LA
PALABRA ALTERADA
Por José Sanchis Sinisterra
Aunque
muchos responsables de la vida teatral española aún
no parezcan haberse enterado y no me refiero solo a los productores,
programadores y funcionarios institucionales de cultura, sino también
a los directores de escena-, los años 90 produjeron la emergencia
y la consolidación de una nueva generación de dramaturgos
que se prepara para marcar el rumbo de la escena en el siglo XXI.

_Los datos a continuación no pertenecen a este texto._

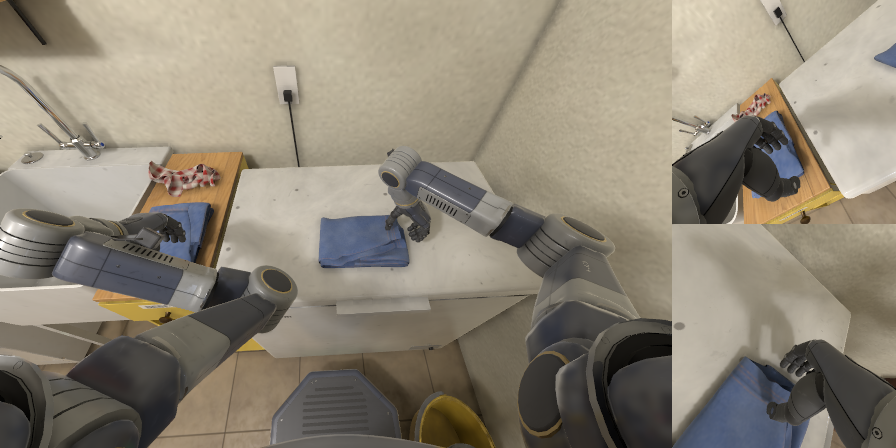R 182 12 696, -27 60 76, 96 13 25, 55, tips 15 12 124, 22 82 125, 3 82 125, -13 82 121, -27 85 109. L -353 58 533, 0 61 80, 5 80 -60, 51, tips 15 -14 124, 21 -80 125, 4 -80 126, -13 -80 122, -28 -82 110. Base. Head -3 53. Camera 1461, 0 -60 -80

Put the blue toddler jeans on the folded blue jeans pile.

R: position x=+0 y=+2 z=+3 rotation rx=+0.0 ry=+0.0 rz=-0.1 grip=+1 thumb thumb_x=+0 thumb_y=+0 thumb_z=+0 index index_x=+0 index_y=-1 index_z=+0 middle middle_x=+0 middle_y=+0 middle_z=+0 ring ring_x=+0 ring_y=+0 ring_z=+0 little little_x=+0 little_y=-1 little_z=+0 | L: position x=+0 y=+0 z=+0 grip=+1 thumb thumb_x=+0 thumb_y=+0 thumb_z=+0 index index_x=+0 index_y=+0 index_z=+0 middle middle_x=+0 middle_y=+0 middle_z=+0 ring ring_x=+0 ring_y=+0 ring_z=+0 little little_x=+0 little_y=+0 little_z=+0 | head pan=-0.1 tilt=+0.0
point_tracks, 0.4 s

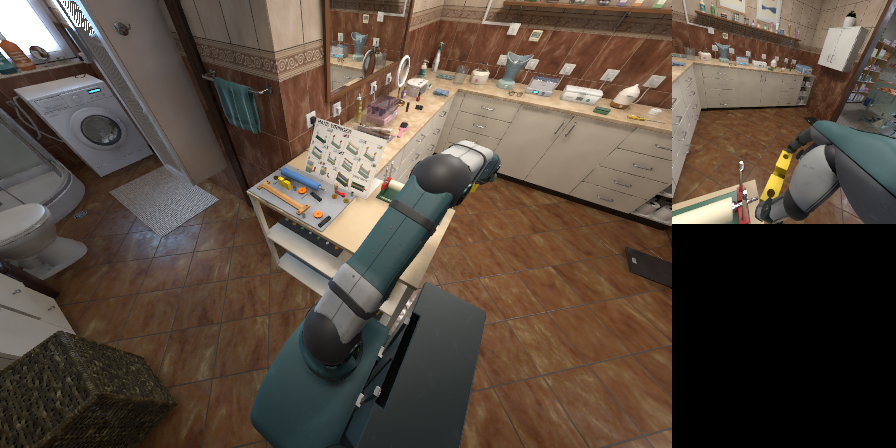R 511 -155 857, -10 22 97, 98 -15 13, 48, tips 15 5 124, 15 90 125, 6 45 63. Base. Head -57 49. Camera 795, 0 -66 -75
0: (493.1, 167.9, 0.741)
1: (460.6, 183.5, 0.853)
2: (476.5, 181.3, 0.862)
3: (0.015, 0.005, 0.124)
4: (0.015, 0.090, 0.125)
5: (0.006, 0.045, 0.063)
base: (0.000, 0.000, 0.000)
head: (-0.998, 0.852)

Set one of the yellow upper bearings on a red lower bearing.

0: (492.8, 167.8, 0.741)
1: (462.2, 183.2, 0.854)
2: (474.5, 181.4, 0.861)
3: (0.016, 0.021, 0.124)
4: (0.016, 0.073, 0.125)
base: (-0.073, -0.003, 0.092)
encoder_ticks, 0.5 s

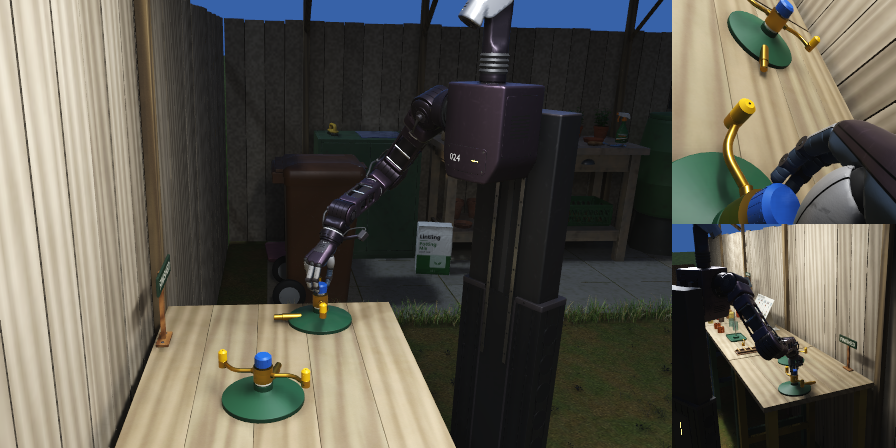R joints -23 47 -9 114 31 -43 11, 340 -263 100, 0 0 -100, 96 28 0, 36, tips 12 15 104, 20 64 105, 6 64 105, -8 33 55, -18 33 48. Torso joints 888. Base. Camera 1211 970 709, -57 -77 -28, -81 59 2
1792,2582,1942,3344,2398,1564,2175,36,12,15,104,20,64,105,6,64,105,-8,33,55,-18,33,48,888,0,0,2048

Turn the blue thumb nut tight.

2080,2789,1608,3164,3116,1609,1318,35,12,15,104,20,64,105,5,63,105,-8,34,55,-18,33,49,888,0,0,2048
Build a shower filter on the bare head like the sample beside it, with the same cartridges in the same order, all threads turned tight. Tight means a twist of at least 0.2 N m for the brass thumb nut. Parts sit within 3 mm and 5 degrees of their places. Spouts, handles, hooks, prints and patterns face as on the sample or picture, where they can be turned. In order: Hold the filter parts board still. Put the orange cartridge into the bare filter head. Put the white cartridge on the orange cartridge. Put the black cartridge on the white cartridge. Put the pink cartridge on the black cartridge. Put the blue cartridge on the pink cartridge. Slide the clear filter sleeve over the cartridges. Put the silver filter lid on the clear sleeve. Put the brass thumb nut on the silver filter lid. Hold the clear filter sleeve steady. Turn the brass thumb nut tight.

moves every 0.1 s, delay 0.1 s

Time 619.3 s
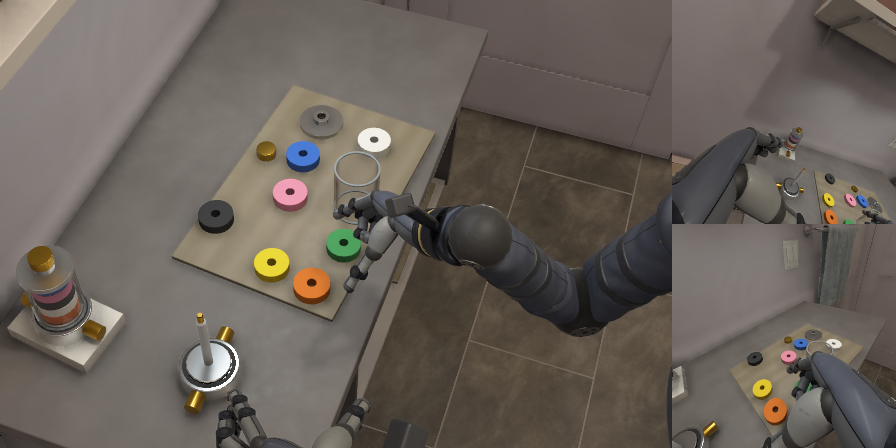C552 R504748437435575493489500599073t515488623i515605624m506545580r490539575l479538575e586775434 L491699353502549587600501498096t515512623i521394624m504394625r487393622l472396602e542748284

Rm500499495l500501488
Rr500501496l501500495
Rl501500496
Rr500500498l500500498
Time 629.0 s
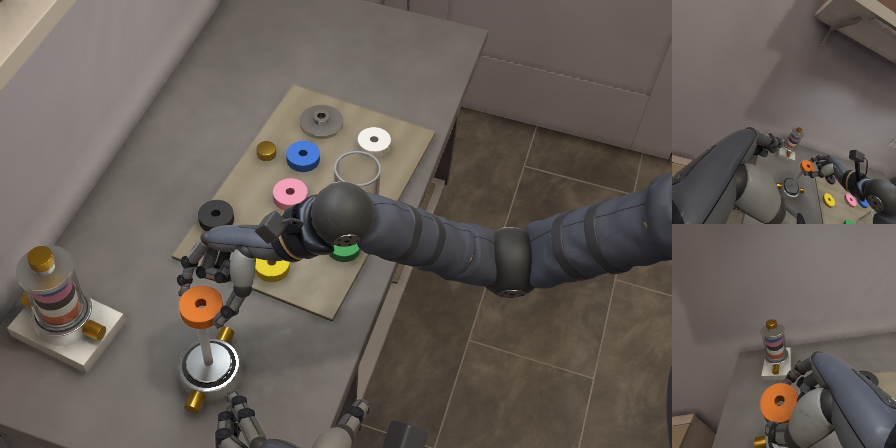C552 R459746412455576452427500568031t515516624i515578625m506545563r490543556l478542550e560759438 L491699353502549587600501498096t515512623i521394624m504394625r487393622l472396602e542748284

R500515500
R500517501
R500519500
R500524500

Ya desde mediados de la década de los 80
fueron perceptibles los síntomas de agotamiento de las formas
y fórmulas de la renovación del arte dramático,
todavía dominado por el apogeo de lo espectacular, el despliegue
de lo audiovisual y el protagonismo a menudo abusivo- del
director-creador. En esos años se hizo sentir, efectivamente,
una creciente demanda de la función dramatúrgica como
garantía de la coherencia del espectáculo, así
como un retorno de la palabra dramática, del teatro de texto
y, por lo tanto, de la figura del autor.
Esta renaciente autoría, formada en un clima
político democrático, se vio a sí misma dispensada
de la misión aleccionadora y crítica que hubo de asumir
el teatro de las generaciones anteriores, y centro su atención
en los aspectos estéticos, técnicos y formales del
texto. Comprendió que el cambio de sensibilidad y conciencia
colectivas reclamaba un riguroso replanteamiento de los códigos
comunicativos del teatro, y que es en el diseño textual donde
con más rigor pueden elaborarse las nuevas estrategias para
interesar, entretener, conmover y, si es posible, perturbar a un
público saturado de ofertas artísticas excesivamente
complacientes.
No se trataba, ni se trata, de caer en un formalismo
vacío ni en un vanguardismo agresivo, sino de poner al día
las técnicas y los conceptos dramatúrgicos para intensificar
su complejidad y su eficacia, y de combatir la tendencia acomodaticia
que tanto el teatro institucional como el comercial estaban desarrollando,
y desarrollan, en el espectador-consumidor.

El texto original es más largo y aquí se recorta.